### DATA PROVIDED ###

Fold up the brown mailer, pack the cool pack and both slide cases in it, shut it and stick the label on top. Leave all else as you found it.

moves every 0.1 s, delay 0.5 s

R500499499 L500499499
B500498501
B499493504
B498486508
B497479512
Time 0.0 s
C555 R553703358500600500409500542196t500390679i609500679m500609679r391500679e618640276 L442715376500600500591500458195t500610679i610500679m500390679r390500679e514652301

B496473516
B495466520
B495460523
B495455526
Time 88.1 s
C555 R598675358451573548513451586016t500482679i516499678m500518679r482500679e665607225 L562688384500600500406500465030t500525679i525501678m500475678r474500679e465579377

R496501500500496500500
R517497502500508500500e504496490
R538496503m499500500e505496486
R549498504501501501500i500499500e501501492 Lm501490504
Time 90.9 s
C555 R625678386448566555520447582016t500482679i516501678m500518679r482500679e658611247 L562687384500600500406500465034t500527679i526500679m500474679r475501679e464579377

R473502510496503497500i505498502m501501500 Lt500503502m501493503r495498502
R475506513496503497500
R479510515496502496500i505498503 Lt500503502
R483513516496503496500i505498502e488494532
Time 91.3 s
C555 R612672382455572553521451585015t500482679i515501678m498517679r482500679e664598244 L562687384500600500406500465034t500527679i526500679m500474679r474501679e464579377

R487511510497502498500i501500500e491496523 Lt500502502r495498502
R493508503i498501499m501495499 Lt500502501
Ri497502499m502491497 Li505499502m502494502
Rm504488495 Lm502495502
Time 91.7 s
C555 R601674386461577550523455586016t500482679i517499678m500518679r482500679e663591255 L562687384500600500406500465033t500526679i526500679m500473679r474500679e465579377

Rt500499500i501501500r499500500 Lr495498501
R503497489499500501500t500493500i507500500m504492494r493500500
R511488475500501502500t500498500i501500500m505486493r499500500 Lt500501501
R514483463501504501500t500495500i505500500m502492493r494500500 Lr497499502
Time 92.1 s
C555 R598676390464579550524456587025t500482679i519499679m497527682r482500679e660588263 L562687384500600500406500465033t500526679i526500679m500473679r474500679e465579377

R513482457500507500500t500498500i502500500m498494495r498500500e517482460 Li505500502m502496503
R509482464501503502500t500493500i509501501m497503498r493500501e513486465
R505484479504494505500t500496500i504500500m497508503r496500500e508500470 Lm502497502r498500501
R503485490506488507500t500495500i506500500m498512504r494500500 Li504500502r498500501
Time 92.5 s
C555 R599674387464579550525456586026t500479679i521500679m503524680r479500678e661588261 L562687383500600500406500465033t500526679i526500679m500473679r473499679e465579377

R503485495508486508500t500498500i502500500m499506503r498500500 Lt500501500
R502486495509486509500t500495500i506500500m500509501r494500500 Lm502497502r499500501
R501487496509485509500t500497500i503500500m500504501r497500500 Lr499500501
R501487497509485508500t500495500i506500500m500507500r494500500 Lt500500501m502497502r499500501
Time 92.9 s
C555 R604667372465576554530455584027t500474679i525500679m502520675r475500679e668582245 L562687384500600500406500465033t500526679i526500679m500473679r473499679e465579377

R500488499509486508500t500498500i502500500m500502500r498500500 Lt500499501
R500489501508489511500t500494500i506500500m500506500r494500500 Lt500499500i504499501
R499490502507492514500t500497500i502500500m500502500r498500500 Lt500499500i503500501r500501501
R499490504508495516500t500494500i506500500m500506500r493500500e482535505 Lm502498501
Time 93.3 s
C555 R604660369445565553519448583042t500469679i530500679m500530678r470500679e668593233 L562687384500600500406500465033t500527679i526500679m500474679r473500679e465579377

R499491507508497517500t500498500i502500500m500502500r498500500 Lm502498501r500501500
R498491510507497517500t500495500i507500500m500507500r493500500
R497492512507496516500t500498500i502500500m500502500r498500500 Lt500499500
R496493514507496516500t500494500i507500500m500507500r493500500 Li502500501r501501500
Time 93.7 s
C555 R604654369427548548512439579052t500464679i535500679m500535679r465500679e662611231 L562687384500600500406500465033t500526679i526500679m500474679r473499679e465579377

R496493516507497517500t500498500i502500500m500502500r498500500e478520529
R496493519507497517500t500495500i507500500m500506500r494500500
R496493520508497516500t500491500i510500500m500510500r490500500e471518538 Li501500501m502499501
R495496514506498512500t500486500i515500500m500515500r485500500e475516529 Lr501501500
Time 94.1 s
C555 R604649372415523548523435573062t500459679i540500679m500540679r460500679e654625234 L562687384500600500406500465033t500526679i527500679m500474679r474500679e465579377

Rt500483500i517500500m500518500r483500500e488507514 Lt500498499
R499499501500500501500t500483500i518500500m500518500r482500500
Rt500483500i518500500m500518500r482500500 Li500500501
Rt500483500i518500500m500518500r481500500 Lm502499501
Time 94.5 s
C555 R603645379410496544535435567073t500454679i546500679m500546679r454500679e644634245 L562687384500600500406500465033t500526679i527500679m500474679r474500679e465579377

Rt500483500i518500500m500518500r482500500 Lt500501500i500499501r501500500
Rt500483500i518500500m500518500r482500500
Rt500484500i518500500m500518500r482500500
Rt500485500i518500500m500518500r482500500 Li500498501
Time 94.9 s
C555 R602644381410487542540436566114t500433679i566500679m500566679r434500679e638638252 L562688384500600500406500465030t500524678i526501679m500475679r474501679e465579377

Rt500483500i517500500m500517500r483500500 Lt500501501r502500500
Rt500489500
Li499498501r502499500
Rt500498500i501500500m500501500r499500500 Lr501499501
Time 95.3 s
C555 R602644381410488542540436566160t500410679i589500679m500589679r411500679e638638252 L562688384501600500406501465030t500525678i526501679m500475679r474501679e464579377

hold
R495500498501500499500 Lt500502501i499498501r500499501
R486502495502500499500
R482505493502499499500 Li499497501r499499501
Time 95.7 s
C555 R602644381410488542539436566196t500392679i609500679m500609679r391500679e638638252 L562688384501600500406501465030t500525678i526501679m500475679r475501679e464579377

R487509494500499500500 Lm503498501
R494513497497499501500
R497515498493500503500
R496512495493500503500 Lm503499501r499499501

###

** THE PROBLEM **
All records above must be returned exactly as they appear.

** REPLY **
Fold up the brown mailer, pack the cool pack and both slide cases in it, shut it and stick the label on top. Leave all else as you found it.

moves every 0.1 s, delay 0.5 s

R500499499 L500499499
B500498501
B499493504
B498486508
B497479512
Time 0.0 s
C555 R553703358500600500409500542196t500390679i609500679m500609679r391500679e618640276 L442715376500600500591500458195t500610679i610500679m500390679r390500679e514652301

B496473516
B495466520
B495460523
B495455526
Time 88.1 s
C555 R598675358451573548513451586016t500482679i516499678m500518679r482500679e665607225 L562688384500600500406500465030t500525679i525501678m500475678r474500679e465579377

R496501500500496500500
R517497502500508500500e504496490
R538496503m499500500e505496486
R549498504501501501500i500499500e501501492 Lm501490504
Time 90.9 s
C555 R625678386448566555520447582016t500482679i516501678m500518679r482500679e658611247 L562687384500600500406500465034t500527679i526500679m500474679r475501679e464579377

R473502510496503497500i505498502m501501500 Lt500503502m501493503r495498502
R475506513496503497500
R479510515496502496500i505498503 Lt500503502
R483513516496503496500i505498502e488494532
Time 91.3 s
C555 R612672382455572553521451585015t500482679i515501678m498517679r482500679e664598244 L562687384500600500406500465034t500527679i526500679m500474679r474501679e464579377

R487511510497502498500i501500500e491496523 Lt500502502r495498502
R493508503i498501499m501495499 Lt500502501
Ri497502499m502491497 Li505499502m502494502
Rm504488495 Lm502495502
Time 91.7 s
C555 R601674386461577550523455586016t500482679i517499678m500518679r482500679e663591255 L562687384500600500406500465033t500526679i526500679m500473679r474500679e465579377

Rt500499500i501501500r499500500 Lr495498501
R503497489499500501500t500493500i507500500m504492494r493500500
R511488475500501502500t500498500i501500500m505486493r499500500 Lt500501501
R514483463501504501500t500495500i505500500m502492493r494500500 Lr497499502
Time 92.1 s
C555 R598676390464579550524456587025t500482679i519499679m497527682r482500679e660588263 L562687384500600500406500465033t500526679i526500679m500473679r474500679e465579377

R513482457500507500500t500498500i502500500m498494495r498500500e517482460 Li505500502m502496503
R509482464501503502500t500493500i509501501m497503498r493500501e513486465
R505484479504494505500t500496500i504500500m497508503r496500500e508500470 Lm502497502r498500501
R503485490506488507500t500495500i506500500m498512504r494500500 Li504500502r498500501
Time 92.5 s
C555 R599674387464579550525456586026t500479679i521500679m503524680r479500678e661588261 L562687383500600500406500465033t500526679i526500679m500473679r473499679e465579377

R503485495508486508500t500498500i502500500m499506503r498500500 Lt500501500
R502486495509486509500t500495500i506500500m500509501r494500500 Lm502497502r499500501
R501487496509485509500t500497500i503500500m500504501r497500500 Lr499500501
R501487497509485508500t500495500i506500500m500507500r494500500 Lt500500501m502497502r499500501
Time 92.9 s
C555 R604667372465576554530455584027t500474679i525500679m502520675r475500679e668582245 L562687384500600500406500465033t500526679i526500679m500473679r473499679e465579377

R500488499509486508500t500498500i502500500m500502500r498500500 Lt500499501
R500489501508489511500t500494500i506500500m500506500r494500500 Lt500499500i504499501
R499490502507492514500t500497500i502500500m500502500r498500500 Lt500499500i503500501r500501501
R499490504508495516500t500494500i506500500m500506500r493500500e482535505 Lm502498501
Time 93.3 s
C555 R604660369445565553519448583042t500469679i530500679m500530678r470500679e668593233 L562687384500600500406500465033t500527679i526500679m500474679r473500679e465579377

R499491507508497517500t500498500i502500500m500502500r498500500 Lm502498501r500501500
R498491510507497517500t500495500i507500500m500507500r493500500
R497492512507496516500t500498500i502500500m500502500r498500500 Lt500499500
R496493514507496516500t500494500i507500500m500507500r493500500 Li502500501r501501500
Time 93.7 s
C555 R604654369427548548512439579052t500464679i535500679m500535679r465500679e662611231 L562687384500600500406500465033t500526679i526500679m500474679r473499679e465579377

R496493516507497517500t500498500i502500500m500502500r498500500e478520529
R496493519507497517500t500495500i507500500m500506500r494500500
R496493520508497516500t500491500i510500500m500510500r490500500e471518538 Li501500501m502499501
R495496514506498512500t500486500i515500500m500515500r485500500e475516529 Lr501501500
Time 94.1 s
C555 R604649372415523548523435573062t500459679i540500679m500540679r460500679e654625234 L562687384500600500406500465033t500526679i527500679m500474679r474500679e465579377

Rt500483500i517500500m500518500r483500500e488507514 Lt500498499
R499499501500500501500t500483500i518500500m500518500r482500500
Rt500483500i518500500m500518500r482500500 Li500500501
Rt500483500i518500500m500518500r481500500 Lm502499501
Time 94.5 s
C555 R603645379410496544535435567073t500454679i546500679m500546679r454500679e644634245 L562687384500600500406500465033t500526679i527500679m500474679r474500679e465579377

Rt500483500i518500500m500518500r482500500 Lt500501500i500499501r501500500
Rt500483500i518500500m500518500r482500500
Rt500484500i518500500m500518500r482500500
Rt500485500i518500500m500518500r482500500 Li500498501
Time 94.9 s
C555 R602644381410487542540436566114t500433679i566500679m500566679r434500679e638638252 L562688384500600500406500465030t500524678i526501679m500475679r474501679e465579377

Rt500483500i517500500m500517500r483500500 Lt500501501r502500500
Rt500489500
Li499498501r502499500
Rt500498500i501500500m500501500r499500500 Lr501499501
Time 95.3 s
C555 R602644381410488542540436566160t500410679i589500679m500589679r411500679e638638252 L562688384501600500406501465030t500525678i526501679m500475679r474501679e464579377

hold
R495500498501500499500 Lt500502501i499498501r500499501
R486502495502500499500
R482505493502499499500 Li499497501r499499501
Time 95.7 s
C555 R602644381410488542539436566196t500392679i609500679m500609679r391500679e638638252 L562688384501600500406501465030t500525678i526501679m500475679r475501679e464579377

R487509494500499500500 Lm503498501
R494513497497499501500
R497515498493500503500
R496512495493500503500 Lm503499501r499499501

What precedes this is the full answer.